Hemodynamics for the Heart Failure Clinician: A State-of-the-Art Review

Abstract

Heart failure (HF) fundamentally reflects an inability of the heart to provide adequate blood flow to the body without incurring the cost of increased cardiac filling pressures. This failure occurs first during the stressed state, but progresses until hemodynamic derangements become apparent at rest. As such, the measurement and interpretation of both resting and stressed hemodynamics serve an integral role in the practice of the HF clinician.
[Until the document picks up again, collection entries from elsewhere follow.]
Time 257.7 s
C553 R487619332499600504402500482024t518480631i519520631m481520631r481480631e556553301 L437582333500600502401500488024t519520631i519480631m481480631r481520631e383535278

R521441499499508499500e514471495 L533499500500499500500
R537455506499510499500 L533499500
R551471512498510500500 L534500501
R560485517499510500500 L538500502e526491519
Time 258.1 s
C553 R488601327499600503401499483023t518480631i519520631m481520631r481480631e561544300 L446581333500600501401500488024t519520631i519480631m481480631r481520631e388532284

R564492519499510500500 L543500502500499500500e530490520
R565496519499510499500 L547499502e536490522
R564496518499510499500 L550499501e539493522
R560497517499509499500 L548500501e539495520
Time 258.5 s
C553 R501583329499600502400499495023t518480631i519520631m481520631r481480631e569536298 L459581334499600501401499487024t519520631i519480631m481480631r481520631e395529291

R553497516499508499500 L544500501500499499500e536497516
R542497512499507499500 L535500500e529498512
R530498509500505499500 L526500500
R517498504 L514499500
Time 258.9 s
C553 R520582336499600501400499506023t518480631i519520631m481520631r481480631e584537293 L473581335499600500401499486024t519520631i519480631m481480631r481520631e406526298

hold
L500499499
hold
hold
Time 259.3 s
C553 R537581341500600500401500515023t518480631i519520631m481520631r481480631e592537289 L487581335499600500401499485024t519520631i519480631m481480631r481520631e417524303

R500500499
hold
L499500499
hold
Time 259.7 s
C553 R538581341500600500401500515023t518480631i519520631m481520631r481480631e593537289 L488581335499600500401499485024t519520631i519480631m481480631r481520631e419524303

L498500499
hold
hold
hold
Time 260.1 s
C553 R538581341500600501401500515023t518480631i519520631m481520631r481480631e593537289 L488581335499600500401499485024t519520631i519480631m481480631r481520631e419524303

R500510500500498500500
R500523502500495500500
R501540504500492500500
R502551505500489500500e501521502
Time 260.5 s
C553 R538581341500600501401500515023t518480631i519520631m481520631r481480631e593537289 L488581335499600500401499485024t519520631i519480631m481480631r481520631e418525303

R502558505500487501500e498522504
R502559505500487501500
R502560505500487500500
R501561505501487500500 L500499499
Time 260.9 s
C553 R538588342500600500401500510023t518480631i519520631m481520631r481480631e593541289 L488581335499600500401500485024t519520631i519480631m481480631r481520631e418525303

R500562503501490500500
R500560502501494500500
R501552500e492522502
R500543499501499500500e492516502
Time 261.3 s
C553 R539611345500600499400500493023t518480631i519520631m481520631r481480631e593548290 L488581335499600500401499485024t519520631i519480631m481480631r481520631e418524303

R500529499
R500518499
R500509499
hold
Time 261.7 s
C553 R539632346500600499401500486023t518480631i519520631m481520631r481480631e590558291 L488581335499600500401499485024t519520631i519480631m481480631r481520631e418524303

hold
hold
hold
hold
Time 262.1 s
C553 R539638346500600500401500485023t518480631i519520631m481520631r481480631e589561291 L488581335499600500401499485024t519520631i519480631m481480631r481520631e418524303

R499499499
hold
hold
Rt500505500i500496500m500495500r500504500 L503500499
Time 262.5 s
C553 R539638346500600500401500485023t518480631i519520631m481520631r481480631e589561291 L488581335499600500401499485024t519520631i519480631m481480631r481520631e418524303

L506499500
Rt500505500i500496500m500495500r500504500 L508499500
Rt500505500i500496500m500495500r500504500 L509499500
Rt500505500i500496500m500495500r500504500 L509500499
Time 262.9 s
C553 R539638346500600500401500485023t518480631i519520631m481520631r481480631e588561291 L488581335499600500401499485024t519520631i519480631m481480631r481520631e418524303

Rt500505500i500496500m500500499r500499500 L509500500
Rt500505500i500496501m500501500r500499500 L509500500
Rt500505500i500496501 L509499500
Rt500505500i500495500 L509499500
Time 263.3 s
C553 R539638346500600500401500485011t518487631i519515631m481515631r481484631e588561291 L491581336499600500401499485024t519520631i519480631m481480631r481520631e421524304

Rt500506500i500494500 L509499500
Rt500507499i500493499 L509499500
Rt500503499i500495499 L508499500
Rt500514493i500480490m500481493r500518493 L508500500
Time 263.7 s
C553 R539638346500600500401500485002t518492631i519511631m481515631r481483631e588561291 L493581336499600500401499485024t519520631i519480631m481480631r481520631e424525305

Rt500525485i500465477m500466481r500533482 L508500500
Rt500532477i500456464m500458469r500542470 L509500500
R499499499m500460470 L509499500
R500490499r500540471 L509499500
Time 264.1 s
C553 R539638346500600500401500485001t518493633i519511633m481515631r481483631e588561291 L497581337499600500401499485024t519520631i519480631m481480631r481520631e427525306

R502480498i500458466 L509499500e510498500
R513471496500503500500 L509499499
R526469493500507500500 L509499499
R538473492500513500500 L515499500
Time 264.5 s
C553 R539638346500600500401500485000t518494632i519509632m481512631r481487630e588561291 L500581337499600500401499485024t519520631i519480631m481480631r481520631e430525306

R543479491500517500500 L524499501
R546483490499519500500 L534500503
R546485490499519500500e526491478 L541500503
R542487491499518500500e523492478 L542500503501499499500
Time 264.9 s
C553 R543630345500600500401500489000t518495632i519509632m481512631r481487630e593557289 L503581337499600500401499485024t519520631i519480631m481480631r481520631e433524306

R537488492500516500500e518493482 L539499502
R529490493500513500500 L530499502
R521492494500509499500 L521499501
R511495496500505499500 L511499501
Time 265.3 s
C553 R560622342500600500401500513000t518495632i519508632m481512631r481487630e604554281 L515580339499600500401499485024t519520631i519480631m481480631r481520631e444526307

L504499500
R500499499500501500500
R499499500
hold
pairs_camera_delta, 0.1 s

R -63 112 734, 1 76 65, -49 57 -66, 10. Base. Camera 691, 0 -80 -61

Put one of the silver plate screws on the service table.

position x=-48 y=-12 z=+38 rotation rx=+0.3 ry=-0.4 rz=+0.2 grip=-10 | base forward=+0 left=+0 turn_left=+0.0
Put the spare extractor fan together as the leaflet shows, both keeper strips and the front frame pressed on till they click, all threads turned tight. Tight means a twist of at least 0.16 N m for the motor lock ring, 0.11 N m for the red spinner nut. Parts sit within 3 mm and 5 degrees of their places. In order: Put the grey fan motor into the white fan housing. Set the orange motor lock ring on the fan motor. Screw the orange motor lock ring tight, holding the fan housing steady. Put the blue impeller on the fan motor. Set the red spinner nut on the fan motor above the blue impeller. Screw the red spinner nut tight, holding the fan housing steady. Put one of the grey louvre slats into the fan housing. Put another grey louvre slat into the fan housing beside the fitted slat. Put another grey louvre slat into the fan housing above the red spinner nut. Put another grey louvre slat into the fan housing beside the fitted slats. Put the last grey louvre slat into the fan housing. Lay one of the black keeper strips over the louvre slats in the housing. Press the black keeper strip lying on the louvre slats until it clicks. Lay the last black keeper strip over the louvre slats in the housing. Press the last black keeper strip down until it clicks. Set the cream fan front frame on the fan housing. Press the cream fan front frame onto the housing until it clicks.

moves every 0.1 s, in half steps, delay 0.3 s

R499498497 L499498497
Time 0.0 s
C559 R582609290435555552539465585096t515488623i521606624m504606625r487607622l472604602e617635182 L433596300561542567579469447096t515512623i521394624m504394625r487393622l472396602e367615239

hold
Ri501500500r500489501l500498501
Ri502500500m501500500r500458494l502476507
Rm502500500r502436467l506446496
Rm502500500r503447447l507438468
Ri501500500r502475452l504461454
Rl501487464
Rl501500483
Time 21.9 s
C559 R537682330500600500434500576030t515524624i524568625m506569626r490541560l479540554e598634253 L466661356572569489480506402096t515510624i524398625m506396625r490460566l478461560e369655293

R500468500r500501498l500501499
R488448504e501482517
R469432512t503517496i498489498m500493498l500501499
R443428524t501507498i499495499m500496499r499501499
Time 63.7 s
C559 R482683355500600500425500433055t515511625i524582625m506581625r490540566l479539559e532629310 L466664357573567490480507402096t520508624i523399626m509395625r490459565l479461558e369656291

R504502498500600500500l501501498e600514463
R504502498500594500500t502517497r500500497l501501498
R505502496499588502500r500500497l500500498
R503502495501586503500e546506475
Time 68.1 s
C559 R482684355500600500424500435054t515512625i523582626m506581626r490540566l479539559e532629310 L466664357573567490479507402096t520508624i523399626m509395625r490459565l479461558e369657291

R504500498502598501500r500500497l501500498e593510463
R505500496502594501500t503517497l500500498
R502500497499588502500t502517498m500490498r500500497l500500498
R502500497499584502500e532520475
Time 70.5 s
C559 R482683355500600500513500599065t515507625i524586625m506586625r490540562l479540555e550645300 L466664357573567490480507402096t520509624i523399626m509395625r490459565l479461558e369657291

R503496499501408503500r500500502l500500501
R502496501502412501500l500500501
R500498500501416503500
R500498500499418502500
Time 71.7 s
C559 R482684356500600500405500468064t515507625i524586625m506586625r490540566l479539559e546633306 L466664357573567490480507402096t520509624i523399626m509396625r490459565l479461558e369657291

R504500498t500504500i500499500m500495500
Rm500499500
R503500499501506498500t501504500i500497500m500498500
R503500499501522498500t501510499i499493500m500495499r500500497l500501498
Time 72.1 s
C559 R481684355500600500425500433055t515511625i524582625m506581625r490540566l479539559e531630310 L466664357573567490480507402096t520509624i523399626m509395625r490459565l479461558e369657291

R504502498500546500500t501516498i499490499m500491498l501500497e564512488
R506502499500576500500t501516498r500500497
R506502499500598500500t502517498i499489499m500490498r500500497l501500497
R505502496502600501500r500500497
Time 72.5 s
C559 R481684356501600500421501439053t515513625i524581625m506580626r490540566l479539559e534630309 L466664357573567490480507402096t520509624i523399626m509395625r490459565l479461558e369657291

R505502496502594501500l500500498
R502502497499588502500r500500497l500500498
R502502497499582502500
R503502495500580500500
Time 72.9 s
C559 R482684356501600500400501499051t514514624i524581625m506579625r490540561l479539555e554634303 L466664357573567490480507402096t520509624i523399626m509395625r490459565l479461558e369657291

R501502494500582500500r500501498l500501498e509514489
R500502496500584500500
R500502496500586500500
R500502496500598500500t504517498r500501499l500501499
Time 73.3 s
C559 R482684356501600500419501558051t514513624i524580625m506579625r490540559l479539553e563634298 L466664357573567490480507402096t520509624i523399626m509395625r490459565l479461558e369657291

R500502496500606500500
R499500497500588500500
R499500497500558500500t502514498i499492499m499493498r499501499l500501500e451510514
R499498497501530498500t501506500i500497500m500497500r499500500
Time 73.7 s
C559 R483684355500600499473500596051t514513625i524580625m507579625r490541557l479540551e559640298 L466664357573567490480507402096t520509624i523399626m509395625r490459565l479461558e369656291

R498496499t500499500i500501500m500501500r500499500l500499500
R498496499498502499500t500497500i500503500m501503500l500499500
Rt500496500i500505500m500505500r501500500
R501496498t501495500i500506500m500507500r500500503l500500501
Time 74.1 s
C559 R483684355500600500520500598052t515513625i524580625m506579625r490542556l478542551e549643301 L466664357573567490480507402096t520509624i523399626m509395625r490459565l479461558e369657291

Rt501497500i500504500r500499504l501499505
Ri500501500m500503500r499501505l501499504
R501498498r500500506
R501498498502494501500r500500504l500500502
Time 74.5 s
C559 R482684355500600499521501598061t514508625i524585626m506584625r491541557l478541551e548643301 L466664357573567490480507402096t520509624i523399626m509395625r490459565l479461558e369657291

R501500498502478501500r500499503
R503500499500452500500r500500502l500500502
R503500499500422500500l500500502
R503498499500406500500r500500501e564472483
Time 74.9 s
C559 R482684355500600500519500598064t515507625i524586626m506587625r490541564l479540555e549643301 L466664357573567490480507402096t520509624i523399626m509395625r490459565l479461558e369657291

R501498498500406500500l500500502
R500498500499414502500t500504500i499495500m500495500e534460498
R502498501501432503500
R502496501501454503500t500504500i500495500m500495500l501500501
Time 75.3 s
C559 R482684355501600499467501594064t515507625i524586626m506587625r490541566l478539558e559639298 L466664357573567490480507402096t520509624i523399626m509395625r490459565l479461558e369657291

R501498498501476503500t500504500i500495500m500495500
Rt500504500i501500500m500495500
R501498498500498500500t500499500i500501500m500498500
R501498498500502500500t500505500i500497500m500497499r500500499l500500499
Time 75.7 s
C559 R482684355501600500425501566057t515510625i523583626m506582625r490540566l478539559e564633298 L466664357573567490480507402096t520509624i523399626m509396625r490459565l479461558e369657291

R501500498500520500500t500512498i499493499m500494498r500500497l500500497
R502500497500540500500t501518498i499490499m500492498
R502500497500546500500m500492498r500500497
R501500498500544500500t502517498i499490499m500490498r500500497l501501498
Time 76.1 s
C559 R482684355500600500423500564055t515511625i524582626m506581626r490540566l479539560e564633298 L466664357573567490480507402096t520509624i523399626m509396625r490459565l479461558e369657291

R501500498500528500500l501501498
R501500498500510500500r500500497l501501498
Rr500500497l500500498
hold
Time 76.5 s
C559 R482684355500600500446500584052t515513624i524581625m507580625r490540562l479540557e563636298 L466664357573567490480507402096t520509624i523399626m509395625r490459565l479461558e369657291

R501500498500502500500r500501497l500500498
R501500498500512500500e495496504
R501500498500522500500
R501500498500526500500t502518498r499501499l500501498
In this review, we discuss conceptual and technical best practices in the performance and interpretation of both resting and invasive exercise hemodynamic catheterization, relate important pathophysiologic concepts to clinical care, and discuss updated, evidence-based applications of hemodynamics as they pertain to the full spectrum of HF conditions.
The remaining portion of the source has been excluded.